Behavioral and mental health seem like a natural fit for telehealth’s capabilities: remote, convenient, and instantaneous in case of crisis, unbound by a patient’s locality. The month of August has been a standout month for behavioral telehealth, between government programs, studies, and private companies starting initiatives or investing in others.

The National Business Group on Health released a report on the 8th of this month that highlighted the progress. A full 96% of employers plan to cover some form of telehealth for their employees in 2018, with 56% reportedly willing to do so for behavioral health. That number represents a doubling from the number of employers who did so this year.

Before that, it was an announced collaboration between the Department of Veterans Affairs and the White House on the VA Video Connect tool. The service is intended to expand the VA’s telehealth reach, already the nation’s largest, with special emphasis on mental healthcare.
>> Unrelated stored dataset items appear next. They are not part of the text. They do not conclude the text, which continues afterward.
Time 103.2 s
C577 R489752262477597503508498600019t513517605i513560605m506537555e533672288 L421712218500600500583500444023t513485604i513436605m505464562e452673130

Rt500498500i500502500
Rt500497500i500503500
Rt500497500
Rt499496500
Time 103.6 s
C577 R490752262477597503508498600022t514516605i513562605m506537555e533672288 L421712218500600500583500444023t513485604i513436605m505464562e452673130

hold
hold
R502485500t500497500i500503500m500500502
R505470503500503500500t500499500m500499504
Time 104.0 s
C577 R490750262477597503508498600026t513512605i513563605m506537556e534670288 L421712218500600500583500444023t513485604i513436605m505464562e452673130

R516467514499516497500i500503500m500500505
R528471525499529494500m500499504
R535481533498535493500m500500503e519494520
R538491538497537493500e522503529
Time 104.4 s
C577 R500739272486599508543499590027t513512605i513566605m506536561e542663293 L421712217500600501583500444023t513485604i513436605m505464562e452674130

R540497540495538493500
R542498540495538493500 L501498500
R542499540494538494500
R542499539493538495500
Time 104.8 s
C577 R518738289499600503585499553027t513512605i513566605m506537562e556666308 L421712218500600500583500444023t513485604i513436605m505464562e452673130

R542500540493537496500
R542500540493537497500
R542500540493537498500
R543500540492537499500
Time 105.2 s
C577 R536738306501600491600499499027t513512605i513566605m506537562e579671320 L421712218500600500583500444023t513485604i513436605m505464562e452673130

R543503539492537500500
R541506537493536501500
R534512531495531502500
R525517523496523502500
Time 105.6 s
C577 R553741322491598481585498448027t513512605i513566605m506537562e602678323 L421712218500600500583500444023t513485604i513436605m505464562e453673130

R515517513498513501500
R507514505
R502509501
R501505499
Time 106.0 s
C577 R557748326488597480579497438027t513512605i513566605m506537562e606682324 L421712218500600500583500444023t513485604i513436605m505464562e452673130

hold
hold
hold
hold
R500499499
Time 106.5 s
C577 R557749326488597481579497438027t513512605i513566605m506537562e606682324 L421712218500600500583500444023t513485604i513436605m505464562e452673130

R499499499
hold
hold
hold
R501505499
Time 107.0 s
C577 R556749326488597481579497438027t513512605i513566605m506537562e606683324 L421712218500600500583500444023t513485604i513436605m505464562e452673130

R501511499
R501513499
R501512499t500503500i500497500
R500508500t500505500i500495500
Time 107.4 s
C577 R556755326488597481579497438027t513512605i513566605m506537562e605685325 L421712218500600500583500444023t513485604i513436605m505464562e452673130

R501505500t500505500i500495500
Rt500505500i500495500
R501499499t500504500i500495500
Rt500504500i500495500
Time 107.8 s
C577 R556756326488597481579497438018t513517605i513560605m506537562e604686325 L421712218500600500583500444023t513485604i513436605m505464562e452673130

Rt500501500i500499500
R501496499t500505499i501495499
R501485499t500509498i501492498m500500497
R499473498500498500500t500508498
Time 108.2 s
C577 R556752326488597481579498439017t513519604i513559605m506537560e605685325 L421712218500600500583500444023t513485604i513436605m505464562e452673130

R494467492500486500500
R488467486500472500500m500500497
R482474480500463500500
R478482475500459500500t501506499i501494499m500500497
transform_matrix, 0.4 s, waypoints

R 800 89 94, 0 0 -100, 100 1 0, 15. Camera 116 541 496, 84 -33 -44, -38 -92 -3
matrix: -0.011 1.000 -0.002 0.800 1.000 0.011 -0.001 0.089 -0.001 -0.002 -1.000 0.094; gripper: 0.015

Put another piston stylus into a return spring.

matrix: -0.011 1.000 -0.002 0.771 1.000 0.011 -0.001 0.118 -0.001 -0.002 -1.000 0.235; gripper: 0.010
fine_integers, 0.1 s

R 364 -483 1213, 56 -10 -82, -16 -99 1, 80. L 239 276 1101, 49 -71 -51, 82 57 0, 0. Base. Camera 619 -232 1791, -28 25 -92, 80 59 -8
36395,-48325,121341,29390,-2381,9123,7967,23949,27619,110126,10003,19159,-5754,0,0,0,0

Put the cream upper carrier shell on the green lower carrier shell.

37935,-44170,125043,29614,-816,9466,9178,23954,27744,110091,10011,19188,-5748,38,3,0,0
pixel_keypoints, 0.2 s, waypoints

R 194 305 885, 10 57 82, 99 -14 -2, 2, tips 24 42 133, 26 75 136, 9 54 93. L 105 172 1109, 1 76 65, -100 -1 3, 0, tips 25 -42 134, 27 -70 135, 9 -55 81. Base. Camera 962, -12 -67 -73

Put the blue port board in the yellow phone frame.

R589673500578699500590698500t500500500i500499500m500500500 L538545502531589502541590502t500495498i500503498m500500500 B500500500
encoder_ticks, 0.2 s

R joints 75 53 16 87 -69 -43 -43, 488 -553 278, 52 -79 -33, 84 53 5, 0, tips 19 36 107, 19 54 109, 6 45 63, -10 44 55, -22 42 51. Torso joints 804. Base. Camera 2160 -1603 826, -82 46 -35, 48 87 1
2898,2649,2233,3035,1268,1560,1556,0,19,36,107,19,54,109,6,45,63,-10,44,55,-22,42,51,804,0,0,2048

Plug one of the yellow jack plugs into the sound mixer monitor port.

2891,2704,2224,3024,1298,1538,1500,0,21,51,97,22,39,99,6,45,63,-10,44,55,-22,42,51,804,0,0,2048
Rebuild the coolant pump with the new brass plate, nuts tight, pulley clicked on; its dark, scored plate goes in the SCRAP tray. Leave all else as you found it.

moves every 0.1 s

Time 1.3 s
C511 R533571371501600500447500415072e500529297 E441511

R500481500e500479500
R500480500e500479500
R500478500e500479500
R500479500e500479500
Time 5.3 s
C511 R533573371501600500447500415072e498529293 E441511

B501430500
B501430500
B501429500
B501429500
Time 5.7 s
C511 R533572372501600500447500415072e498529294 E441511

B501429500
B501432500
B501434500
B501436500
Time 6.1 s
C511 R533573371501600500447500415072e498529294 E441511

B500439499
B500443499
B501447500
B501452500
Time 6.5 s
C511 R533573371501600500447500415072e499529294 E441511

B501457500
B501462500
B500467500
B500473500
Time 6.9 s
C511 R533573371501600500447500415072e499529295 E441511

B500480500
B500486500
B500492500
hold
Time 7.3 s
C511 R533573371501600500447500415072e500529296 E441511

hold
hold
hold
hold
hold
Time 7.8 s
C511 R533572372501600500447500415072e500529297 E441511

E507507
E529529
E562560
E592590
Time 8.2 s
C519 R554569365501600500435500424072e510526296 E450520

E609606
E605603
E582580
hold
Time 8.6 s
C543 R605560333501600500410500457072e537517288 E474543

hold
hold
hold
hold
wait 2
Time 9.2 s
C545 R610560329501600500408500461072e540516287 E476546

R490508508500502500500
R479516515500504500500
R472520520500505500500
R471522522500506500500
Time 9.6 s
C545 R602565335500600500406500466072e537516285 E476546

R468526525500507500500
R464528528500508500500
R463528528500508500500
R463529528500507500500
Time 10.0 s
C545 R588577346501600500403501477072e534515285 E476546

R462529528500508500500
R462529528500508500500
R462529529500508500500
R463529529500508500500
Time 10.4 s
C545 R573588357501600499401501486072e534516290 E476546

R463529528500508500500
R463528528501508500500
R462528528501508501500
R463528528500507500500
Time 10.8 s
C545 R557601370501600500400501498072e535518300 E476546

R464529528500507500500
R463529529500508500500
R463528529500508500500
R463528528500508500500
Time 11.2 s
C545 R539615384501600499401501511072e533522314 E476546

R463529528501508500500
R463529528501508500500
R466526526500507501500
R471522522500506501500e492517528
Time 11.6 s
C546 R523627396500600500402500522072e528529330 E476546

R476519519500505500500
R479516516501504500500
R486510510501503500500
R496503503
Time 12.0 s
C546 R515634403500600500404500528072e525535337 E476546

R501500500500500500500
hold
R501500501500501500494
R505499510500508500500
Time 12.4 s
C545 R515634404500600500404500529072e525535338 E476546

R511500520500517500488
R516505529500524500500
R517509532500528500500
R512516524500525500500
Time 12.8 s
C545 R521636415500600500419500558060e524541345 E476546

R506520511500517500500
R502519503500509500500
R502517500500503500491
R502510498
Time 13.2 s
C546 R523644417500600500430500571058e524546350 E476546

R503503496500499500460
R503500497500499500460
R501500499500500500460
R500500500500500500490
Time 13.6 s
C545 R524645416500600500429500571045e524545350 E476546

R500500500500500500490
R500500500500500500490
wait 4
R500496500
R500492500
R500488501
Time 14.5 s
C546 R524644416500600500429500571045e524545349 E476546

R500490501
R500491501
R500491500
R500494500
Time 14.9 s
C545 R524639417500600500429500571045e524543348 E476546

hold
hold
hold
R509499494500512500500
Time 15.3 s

The issue is of particular interest to the VA population.

“This will significantly expand access to care for our Veterans, especially for those who need help in the area of mental health…and also in suicide prevention,” Donald Trump said at the time.

Another pressing, topical issue that behavioral health via telemedicine may have potential for is the opioid crisis. As a dangerous behavioral health condition, counseling is often necessary to help patients beat addiction. The drug epidemic’s particularly shattering effects on rural communities that may lack for licensed therapists and counselors makes behavioral telehealth an even more compelling option. The President announced plans to declare the opioid crisis a national emergency earlier this month, though has yet to file the necessary paperwork with Congress.

For their part, more private telehealth companies are beginning to offer consultation for mental health. TelaCare, a growing telehealth company based in Indianapolis, today announced that it would begin offering access to licensed therapists on September 1st. “It has become one of the most successful of all the telemedicine applications because its practitioners don't need to touch their patients to treat them," TelaCare’s CEO, Larry Jones, said in a statement. The company claims to be the first to offer such services at no additional cost.

That comes two days after AbleTo, a company solely focused on providing behavioral telehealth services, announced a successful funding round that drew $36.6 million in new investment, led by Bain Capital Ventures and Aetna.

Such investments make sense. With so many underserved individuals who may benefit from behavioral health, and with more and more employers and institutions offering coverage, the field will only continue to grow, perhaps above its already impressive rate: a Health Affairs study from May found that between 2004 and 2014, the number of telehealth mental health consults grew 45.1% annually.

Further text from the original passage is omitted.